Single by Carl Perkins
- B-side: "Gone, Gone, Gone"
- Released: October 22, 1955
- Recorded: Unknown
- Genre: Country
- Label: Sun Records
- Songwriter: Carl Perkins
- Producer: Sam Phillips

Carl Perkins singles chronology
| "Movie Magg" | "Let the Jukebox Keep On Playing" | "Blue Suede Shoes" |

= Let the Jukebox Keep On Playing =

"Let the Jukebox Keep On Playing" is a 1955 country song written by Carl Perkins. It was released on October 22, 1955 by Sun Records as a 78 and 45 single, 224, b/w "Gone, Gone, Gone". The song was a follow-up to "Turn Around", released on Flip.

"Let the Jukebox Keep On Playing" was a slow country ballad featuring a fiddle and steel guitar. The song was geared towards the country and western market. The flip side, "Gone, Gone, Gone", was an uptempo rockabilly song that was tailored for the new emerging genre of rock and roll. Elvis Presley had paired fast, uptempo numbers backed with country and pop ballads on his Sun releases.

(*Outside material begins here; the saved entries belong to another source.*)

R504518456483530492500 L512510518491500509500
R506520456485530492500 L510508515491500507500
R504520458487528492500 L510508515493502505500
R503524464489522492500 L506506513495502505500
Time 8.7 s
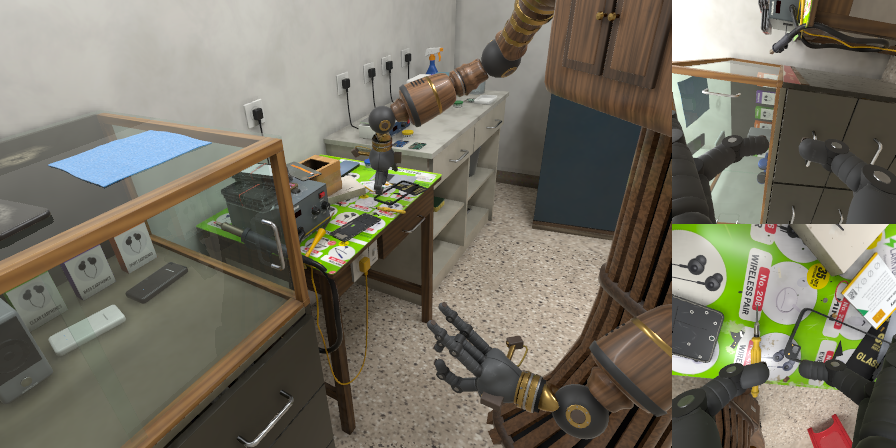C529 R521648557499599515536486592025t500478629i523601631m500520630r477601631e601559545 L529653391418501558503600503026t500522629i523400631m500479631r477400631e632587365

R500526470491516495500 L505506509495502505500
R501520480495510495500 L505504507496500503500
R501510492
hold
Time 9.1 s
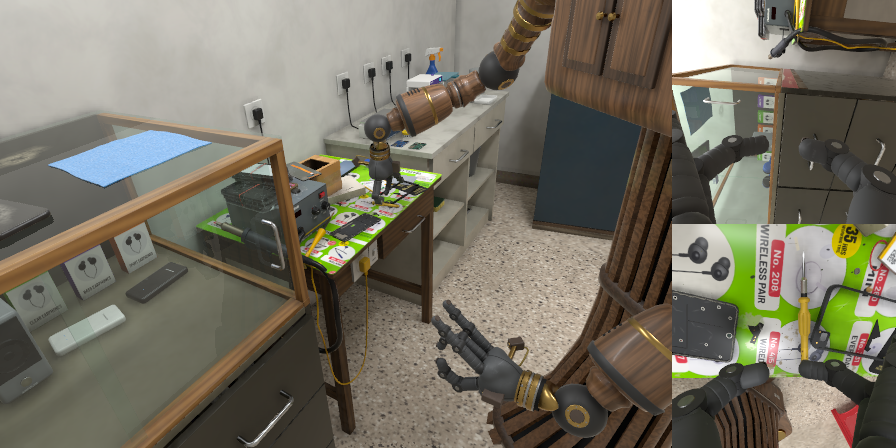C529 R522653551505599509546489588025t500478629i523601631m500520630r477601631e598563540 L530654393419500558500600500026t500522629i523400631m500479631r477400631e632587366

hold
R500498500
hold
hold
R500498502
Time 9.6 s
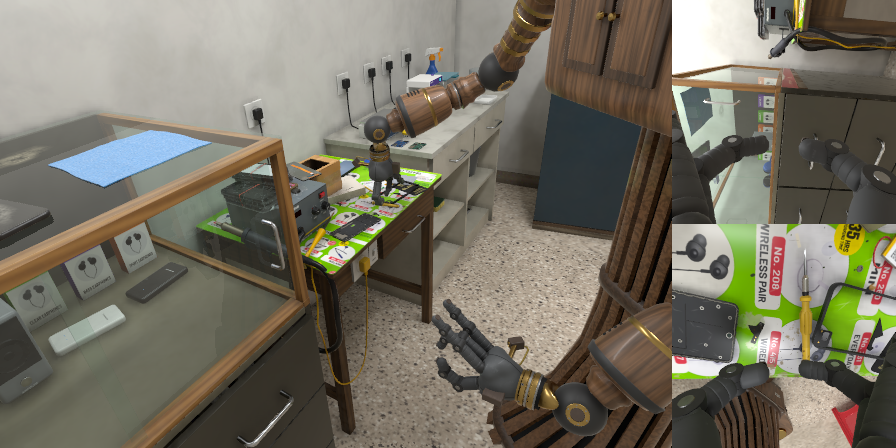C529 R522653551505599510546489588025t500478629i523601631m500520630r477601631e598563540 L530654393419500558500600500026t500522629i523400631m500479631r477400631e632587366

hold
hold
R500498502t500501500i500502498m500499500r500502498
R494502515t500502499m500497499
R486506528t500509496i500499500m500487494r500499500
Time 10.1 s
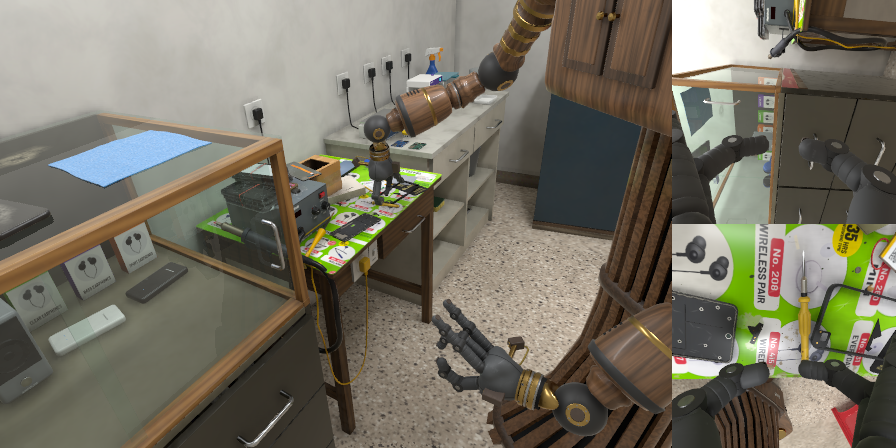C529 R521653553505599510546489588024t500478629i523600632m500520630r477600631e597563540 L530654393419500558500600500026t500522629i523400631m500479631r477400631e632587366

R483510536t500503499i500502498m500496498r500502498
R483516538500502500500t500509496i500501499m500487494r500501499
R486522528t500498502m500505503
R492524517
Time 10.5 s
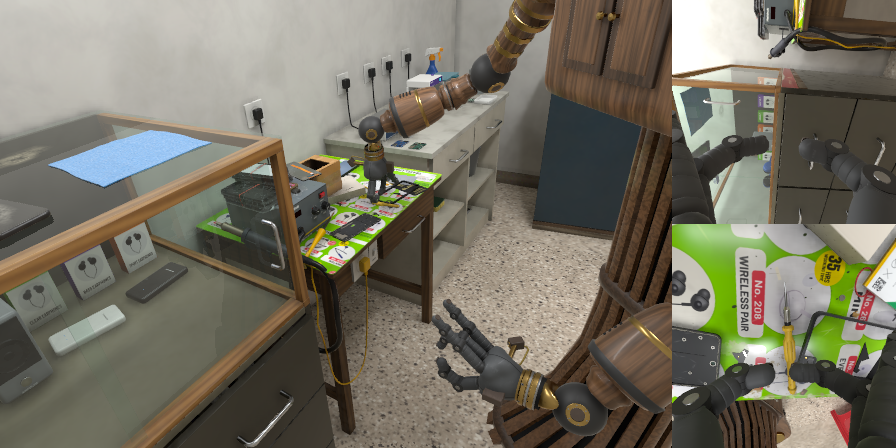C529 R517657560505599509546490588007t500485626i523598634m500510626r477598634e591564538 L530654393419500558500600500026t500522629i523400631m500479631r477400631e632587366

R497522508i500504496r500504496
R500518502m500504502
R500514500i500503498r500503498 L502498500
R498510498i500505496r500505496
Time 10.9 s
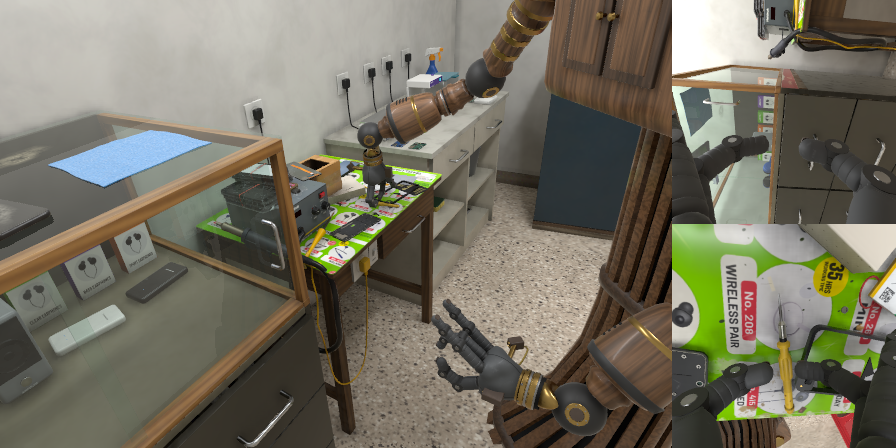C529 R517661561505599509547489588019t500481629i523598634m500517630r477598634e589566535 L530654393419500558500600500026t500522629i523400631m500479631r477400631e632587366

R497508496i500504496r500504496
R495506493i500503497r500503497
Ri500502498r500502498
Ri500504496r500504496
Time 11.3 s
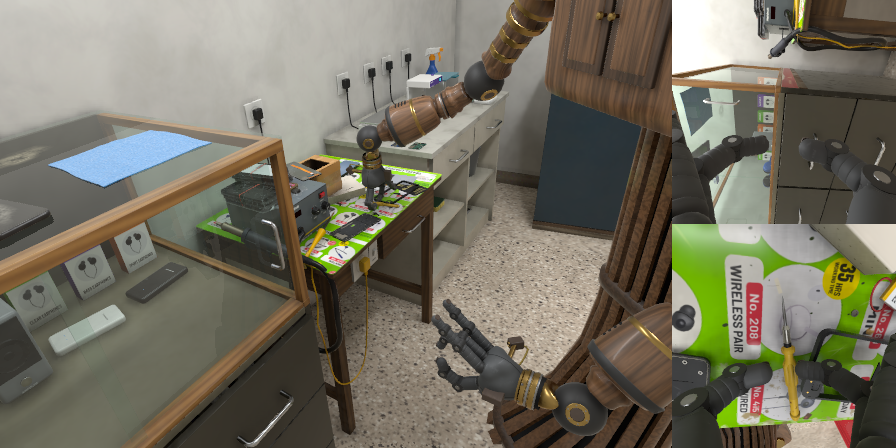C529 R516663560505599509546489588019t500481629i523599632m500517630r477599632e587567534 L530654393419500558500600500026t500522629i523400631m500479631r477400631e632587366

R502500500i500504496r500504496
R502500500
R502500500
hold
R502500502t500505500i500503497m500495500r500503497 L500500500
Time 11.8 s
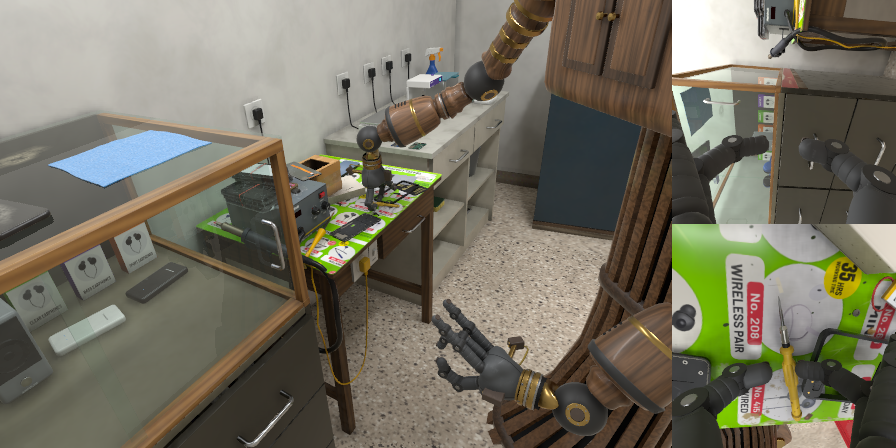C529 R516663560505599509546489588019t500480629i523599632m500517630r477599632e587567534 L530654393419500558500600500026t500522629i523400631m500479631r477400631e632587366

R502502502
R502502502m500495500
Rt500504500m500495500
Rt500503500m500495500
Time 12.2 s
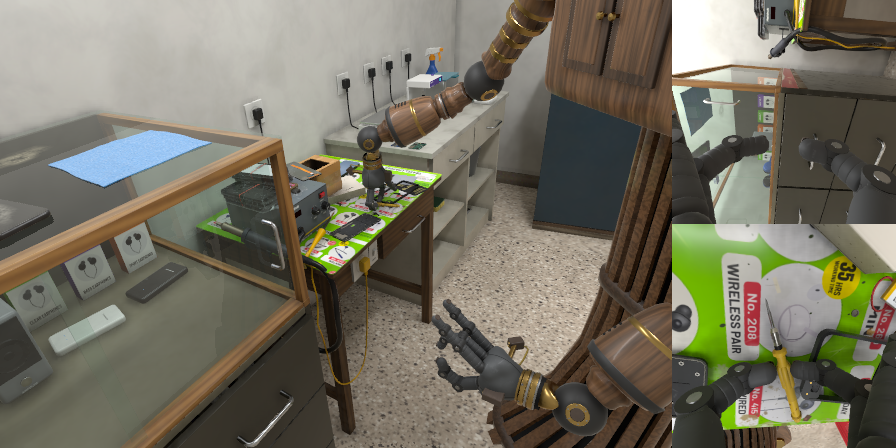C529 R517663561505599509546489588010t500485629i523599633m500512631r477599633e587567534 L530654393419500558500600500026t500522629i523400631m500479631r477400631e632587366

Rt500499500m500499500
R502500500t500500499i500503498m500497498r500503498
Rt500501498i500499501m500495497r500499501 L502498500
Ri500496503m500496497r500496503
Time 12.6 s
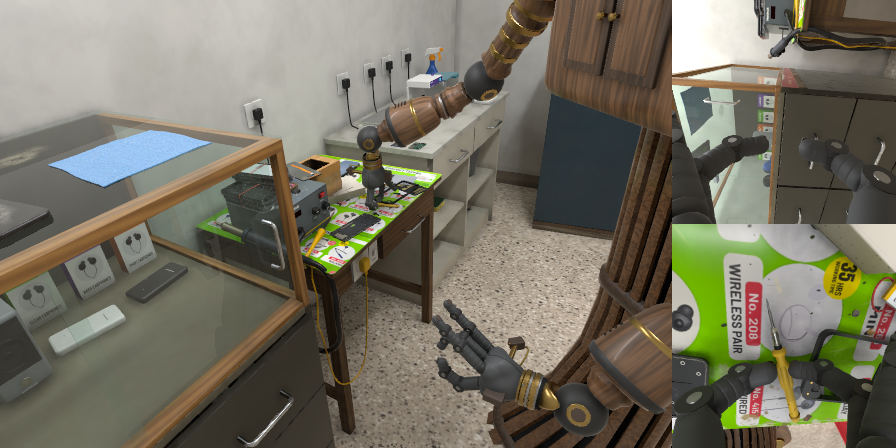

Mike Ness of the band Social Distortion recorded the song on his 1999 album Under the Influences. The Ballroom Rockets, David Tanner, Wanted Men, and Aaron Keim, Scott McCormick & Char Mayer have also performed the song.

==Personnel==
The song was recorded at Sun Studio, 706 Union Avenue, Memphis, Tennessee. The producer was Sam Phillips.
- Carl Perkins: vocal/guitar
- James Buck Perkins: rhythm guitar
- Lloyd Clayton Perkins: bass
- W.S. "Fluke" Holland: drums
- Quinton Claunch: electric guitar
- Stan Kesler: steel guitar
- William E. Cantrell: fiddle

==Sources==
- Perkins, Carl, and David McGee. Go, Cat, Go!: The Life and Times of Carl Perkins, The King of Rockabilly. Hyperion Press, 1996, pages 253-254. ISBN 0-7868-6073-1
- Morrison, Craig. Go Cat Go!: Rockabilly Music and Its Makers. University of Illinois Press, 1998.